The clash of Liverpool and Everton hinted at the levelling-out of quality

Liverpool’s Glen Johnson challenges Everton’s Ross Barkley during their English Premier League soccer match at Goodison Park. Photograph: Phil Noble/Reuters

Liverpool’s Glen Johnson challenges Everton’s Ross Barkley during their English Premier League soccer match at Goodison Park. Photograph: Phil Noble/Reuters


Saturday’s Merseyside derby was the signature game of the Premier League season so far: a thrilling, completely random match that could have gone either way. It was a reminder that in sport, there is little relation between entertainment and quality.

Most of the weekend’s matches were decided by embarrassing errors. Liverpool’s Joe Allen set the tone at Goodison, prodding a shot wide from 10 yards with Luis Suarez unmarked in the centre. Southampton’s Artur Boruc produced an even bigger blunder, dribbling like a politician in a charity match to give Olivier Giroud the opportunity to open the scoring for Arsenal.

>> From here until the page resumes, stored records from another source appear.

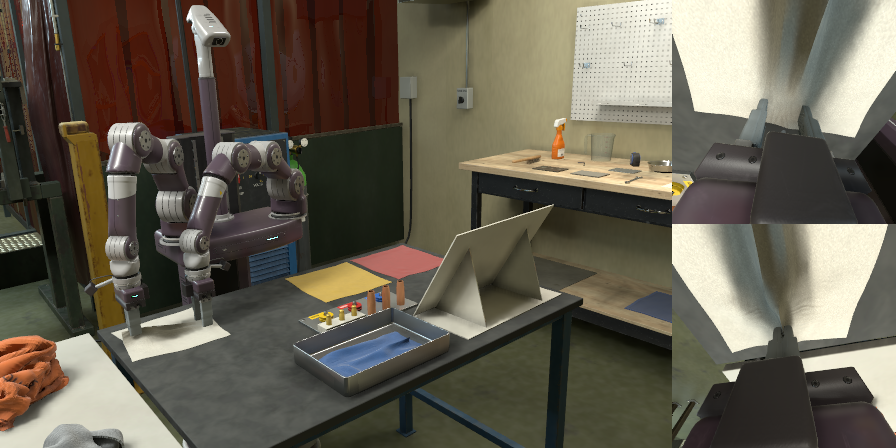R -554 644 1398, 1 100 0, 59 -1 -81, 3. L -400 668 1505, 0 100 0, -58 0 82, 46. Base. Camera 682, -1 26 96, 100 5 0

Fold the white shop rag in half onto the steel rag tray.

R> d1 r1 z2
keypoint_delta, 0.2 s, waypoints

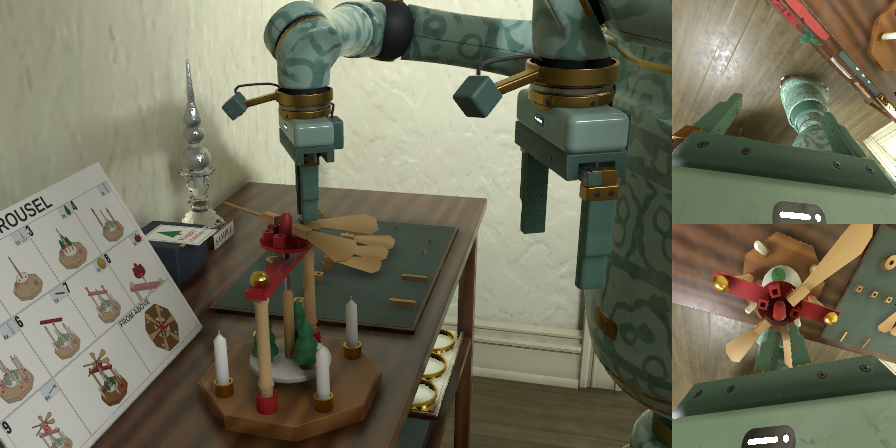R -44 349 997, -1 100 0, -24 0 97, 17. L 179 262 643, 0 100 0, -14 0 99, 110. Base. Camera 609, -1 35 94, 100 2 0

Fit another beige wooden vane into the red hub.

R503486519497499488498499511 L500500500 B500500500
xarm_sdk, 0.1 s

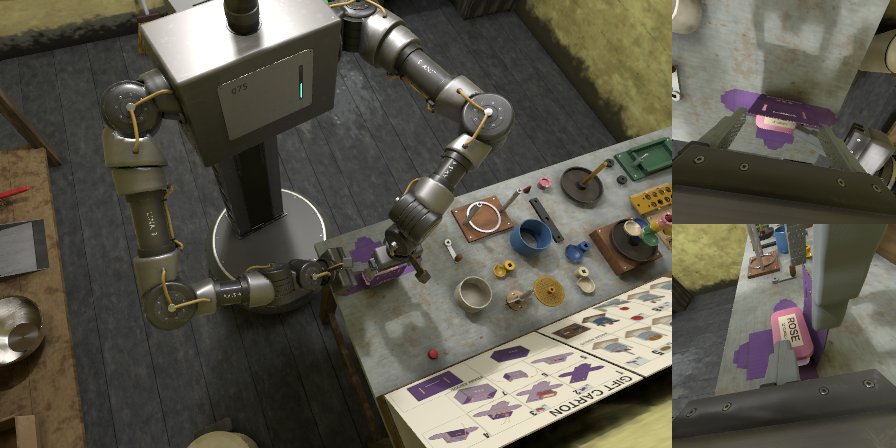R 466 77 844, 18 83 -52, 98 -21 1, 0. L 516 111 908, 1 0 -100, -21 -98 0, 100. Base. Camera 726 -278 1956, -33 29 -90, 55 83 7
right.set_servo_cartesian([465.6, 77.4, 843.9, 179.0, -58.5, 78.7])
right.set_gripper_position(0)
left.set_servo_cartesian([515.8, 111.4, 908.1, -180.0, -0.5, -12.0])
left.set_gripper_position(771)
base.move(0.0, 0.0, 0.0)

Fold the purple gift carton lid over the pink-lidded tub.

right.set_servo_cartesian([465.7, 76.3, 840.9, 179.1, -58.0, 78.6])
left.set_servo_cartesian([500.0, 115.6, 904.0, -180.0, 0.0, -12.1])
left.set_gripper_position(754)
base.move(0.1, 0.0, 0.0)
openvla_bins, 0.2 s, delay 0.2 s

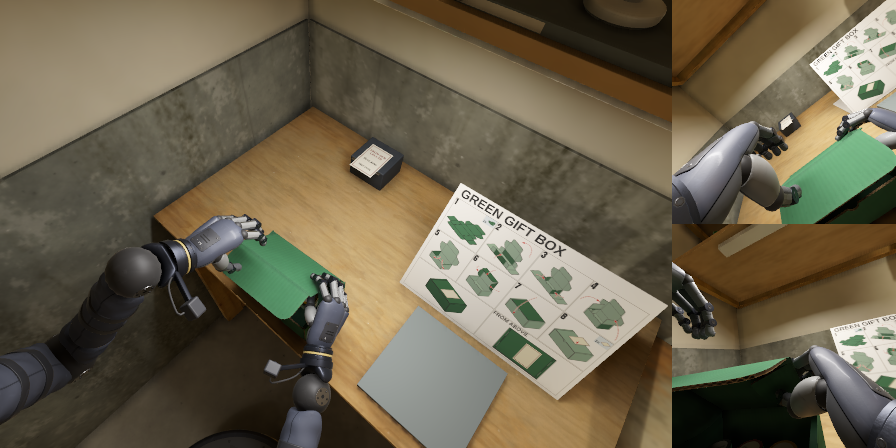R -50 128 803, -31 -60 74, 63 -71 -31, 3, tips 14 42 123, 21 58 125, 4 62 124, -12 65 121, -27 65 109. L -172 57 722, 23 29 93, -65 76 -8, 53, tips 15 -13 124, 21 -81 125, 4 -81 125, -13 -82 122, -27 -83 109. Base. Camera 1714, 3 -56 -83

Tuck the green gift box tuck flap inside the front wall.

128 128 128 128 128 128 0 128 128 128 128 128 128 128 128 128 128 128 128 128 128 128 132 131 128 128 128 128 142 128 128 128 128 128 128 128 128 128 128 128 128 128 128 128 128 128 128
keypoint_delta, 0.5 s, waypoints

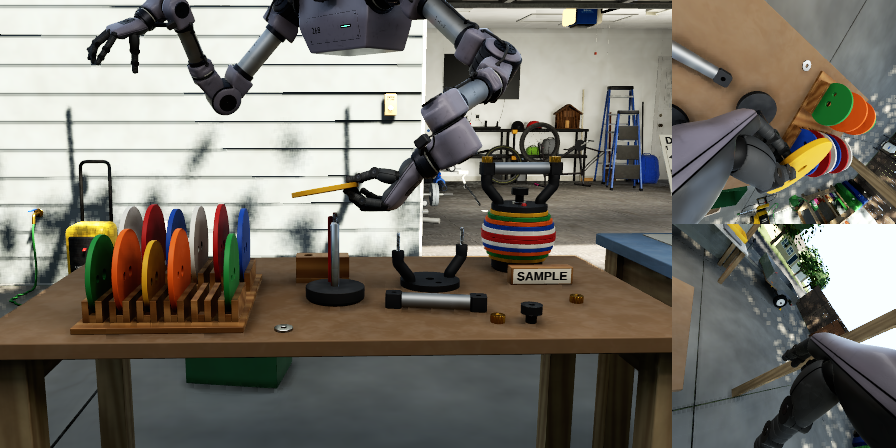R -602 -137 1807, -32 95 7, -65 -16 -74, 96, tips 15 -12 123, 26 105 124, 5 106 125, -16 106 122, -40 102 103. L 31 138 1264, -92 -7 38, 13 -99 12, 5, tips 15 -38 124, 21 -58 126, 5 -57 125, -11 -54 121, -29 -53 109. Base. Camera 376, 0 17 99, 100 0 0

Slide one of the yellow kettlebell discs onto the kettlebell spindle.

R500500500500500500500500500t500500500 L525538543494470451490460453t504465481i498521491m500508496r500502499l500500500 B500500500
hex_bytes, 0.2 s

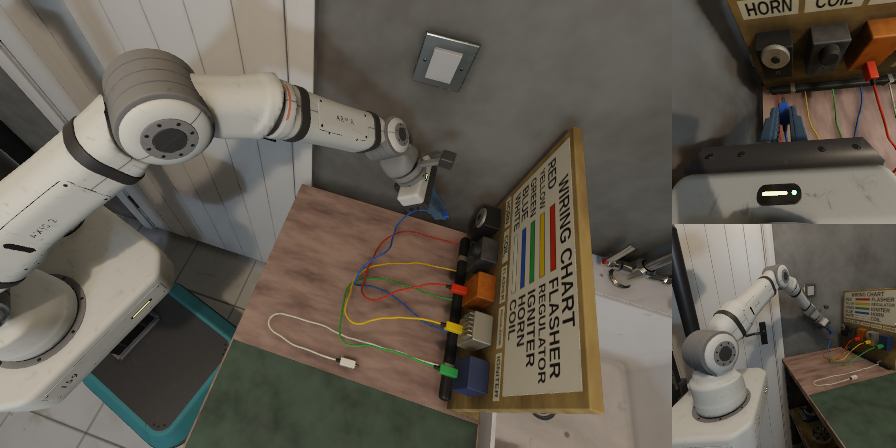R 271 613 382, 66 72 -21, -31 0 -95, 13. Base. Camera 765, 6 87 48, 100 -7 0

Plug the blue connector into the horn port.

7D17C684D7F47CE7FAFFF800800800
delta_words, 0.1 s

Hugo Lloris has been Tottenham’s best player this year but he succumbed to the general mood within 15 seconds of kick-off, shanking a clearance to let Manchester City in for the first of their six goals. Wayne Rooney rounded things off by botching an attempted pass when one-on-one with the goalkeeper in injury-time at Cardiff.

The cumulative result of all these mistakes is a table in which the top nine teams are separated by eight points and it remains difficult even to nominate a favourite for the title. It’s the worst Premier League in years, and possibly also the best.

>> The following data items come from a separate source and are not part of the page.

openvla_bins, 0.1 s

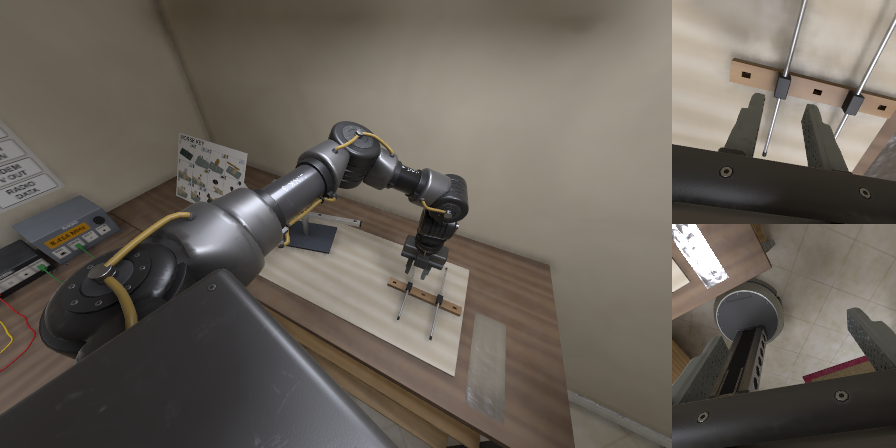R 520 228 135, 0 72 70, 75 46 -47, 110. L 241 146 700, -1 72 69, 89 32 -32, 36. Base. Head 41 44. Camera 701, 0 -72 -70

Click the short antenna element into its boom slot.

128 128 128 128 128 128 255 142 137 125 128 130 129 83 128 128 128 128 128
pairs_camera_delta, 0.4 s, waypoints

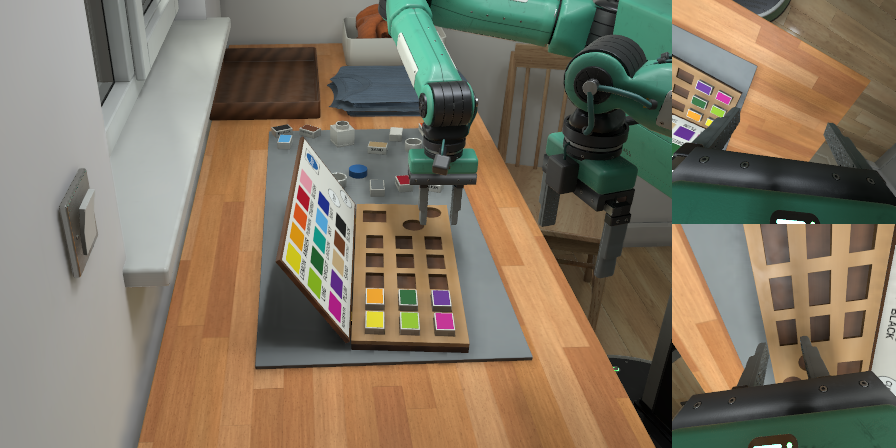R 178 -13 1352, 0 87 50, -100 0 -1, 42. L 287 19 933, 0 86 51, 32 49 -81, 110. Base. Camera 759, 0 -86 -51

The general trend towards a levelling-out of quality has been especially pronounced on Merseyside. Is it a coincidence that the best derby of the past couple of decades happened in a season when Liverpool and Everton look evenly matched?

Wenger influence
The spectacle also owed something to Everton’s change in attitude under Roberto Martinez. Martinez is trying to emulate Arsene Wenger’s achievement in his early years at Arsenal by grafting an effective attacking unit on to the solid defence he inherited from his predecessor.

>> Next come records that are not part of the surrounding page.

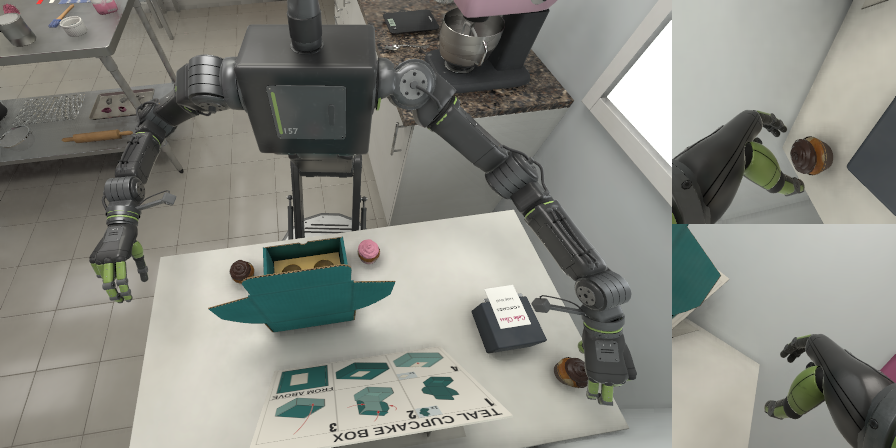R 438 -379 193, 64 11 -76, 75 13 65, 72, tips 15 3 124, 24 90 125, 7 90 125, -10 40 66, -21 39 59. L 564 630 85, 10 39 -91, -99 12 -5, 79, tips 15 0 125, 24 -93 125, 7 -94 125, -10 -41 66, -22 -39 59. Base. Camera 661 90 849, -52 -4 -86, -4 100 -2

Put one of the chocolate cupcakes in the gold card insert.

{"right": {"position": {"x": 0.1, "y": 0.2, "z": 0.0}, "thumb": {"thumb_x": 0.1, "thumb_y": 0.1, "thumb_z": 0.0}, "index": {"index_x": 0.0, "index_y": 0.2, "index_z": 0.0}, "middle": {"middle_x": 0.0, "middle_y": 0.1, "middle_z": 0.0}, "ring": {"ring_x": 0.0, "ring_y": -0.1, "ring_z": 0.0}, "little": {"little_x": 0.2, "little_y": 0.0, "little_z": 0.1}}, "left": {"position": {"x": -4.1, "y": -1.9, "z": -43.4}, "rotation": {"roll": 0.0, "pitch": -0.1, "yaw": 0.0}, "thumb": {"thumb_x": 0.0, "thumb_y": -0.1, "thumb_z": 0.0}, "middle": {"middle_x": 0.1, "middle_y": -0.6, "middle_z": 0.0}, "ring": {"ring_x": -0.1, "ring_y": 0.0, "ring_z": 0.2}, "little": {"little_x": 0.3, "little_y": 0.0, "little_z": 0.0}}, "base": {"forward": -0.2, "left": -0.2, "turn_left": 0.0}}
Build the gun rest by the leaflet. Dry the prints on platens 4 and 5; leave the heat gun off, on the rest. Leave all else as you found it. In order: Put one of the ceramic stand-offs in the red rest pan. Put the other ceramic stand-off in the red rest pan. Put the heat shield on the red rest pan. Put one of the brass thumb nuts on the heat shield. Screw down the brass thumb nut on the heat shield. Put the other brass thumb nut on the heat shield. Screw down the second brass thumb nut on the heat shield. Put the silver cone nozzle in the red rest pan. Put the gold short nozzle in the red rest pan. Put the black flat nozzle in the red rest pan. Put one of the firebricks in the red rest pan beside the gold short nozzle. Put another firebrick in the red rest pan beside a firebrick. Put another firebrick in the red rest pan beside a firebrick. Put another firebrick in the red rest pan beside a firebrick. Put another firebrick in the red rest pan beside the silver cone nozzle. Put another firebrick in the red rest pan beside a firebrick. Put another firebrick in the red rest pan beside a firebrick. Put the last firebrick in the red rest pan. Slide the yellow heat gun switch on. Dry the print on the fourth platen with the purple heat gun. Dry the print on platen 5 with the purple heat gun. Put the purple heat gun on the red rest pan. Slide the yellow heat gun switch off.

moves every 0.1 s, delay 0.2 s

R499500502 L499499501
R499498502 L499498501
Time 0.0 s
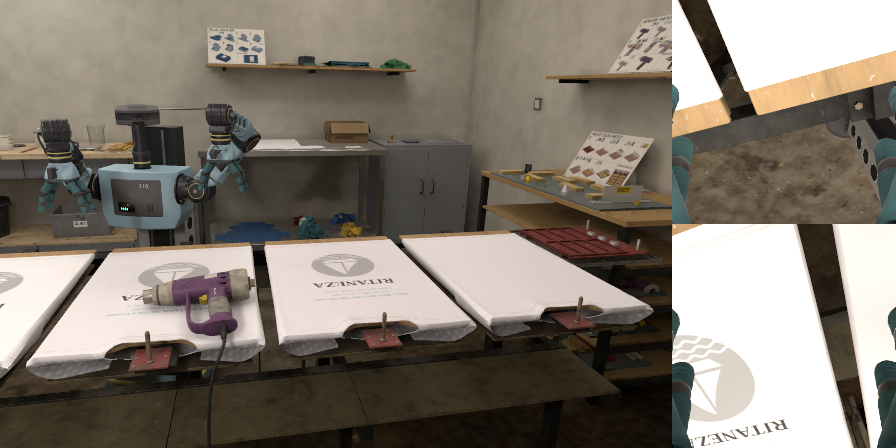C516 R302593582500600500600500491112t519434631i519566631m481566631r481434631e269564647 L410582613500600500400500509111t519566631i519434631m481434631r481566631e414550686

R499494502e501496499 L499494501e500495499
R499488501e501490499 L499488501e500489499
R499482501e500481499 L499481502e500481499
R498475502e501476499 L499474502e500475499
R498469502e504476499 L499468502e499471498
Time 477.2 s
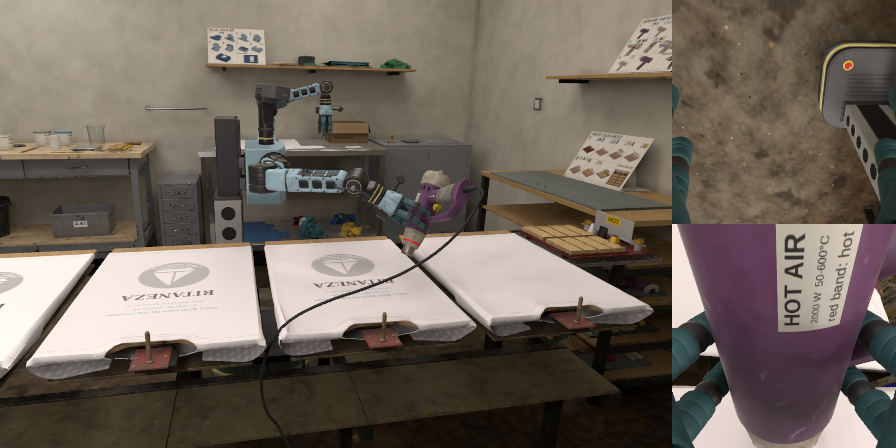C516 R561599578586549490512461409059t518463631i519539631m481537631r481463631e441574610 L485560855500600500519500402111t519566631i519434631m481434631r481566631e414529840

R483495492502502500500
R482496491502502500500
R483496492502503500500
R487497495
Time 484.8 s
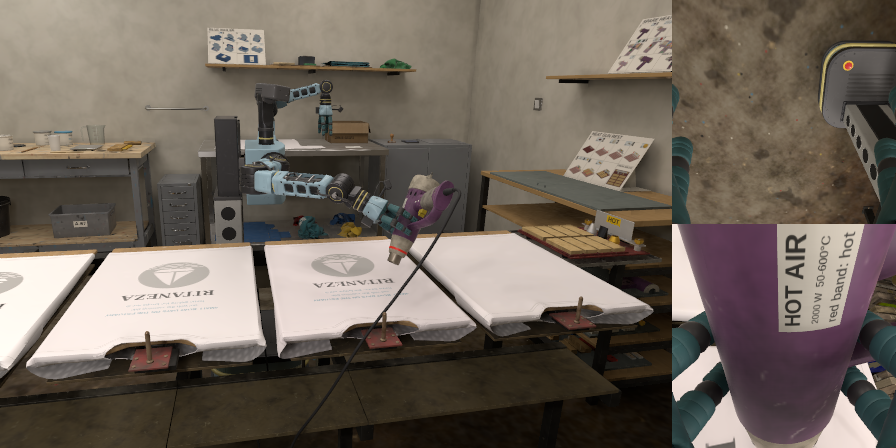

Everton don’t have Arsenal’s capacity to attract and retain top players – several of their key players are on loan from bigger clubs – but the evidence of Martinez’ work so far suggests the next couple of years could be good for them.

On Saturday they went behind twice but were ceaselessly driven forward by the likes of Gerard Deulofeu, Seamus Coleman, and Ross Barkley, whose power and skill reminds you of a young Steven Gerrard. He has some of the same flaws as the young Gerrard – most obviously a tendency to play too much with his heart and not enough with his head.

Gerrard was looking on as Barkley powered forward, perhaps with a nagging sense of envy. With the exception of that goal for England against Poland in October, we haven’t seen many typically Gerrard moments lately. He may well have been the decisive player in more Merseyside derbies than anyone else, but on Saturday he could only influence the game from dead-ball situations. His deliveries from free-kicks and corners created two of Liverpool’s three goals, but maybe they wouldn’t have needed to score three had Gerrard not been bypassed in so much of the general play.

Gerrard is now the same age as Roy Keane was during his last full season at Manchester United. We know now that by that time, Alex Ferguson had already decided that his captain was past his best. Ferguson’s rule was that he got rid of anybody who threatened to become bigger than the manager.

Brendan Rodgers showed with his “envelopes” stunt last year that he is a keen student of the Ferguson playbook. It’s awkward for Rodgers to implement Ferguson’s “bigger- than-me” rule, however, because Gerrard was already bigger than him when he arrived at the club.

‘Death by football’
The Northern Irishman came to Liverpool preaching “death by football” – a style of play that would pass, move and press opponents off the park. It wasn’t original but it was progressive – the school of Barcelona, Ballymena branch.

Eighteen months later, Rodgers has built a team that looks more like a Serie A side of the 1990s – an essentially defensive outfit whose attacking threat is based on the individual creativity of a pair of skilful strikers. It couldn’t be much further from the Barcelona blueprint that was originally envisaged.

This system has worked because it accommodates both Sturridge and Suarez without sacrificing numerical advantage in central midfield. It has also accommodated the individualistic skills of Gerrard, whose job is to hit the strikers with killer passes.

The dilemma for Liverpool is that a gameplan built around the peculiar skills of Suarez and Gerrard might not have much of a future. Everton, even though they don’t even own some of their key players, seem to have a sharper sense of their own identity on the field. At full-time on Saturday Rodgers looked the happier of the two managers, but Everton supporters are more likely to have gone home thinking their manager knows what kind of team he is trying to build.